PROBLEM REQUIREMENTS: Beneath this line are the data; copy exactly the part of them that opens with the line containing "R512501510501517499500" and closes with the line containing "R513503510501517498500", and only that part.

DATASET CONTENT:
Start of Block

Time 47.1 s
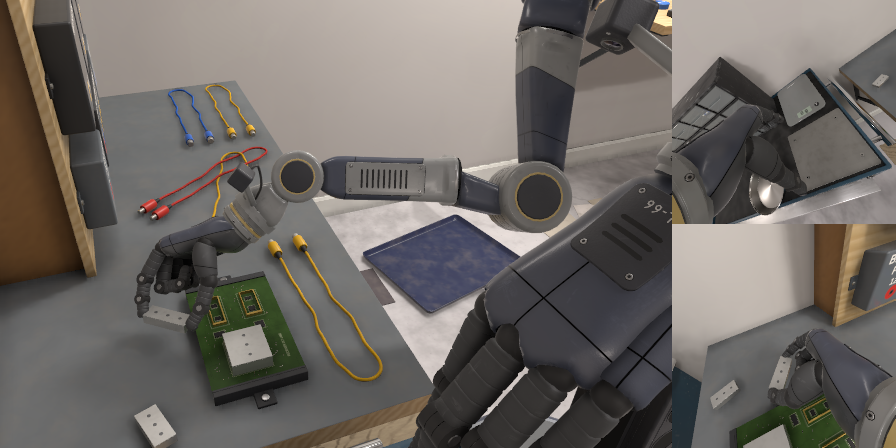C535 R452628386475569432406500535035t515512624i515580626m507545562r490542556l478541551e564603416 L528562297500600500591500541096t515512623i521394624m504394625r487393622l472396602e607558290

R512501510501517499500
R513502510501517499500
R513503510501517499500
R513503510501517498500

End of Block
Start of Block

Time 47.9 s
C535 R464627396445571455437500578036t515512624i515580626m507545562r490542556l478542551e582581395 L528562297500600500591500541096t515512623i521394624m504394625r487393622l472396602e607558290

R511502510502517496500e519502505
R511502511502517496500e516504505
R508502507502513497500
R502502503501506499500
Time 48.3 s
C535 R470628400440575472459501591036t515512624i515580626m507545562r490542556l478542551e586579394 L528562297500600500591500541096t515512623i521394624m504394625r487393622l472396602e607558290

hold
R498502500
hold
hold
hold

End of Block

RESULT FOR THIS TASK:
R512501510501517499500
R513502510501517499500
R513503510501517499500
R513503510501517498500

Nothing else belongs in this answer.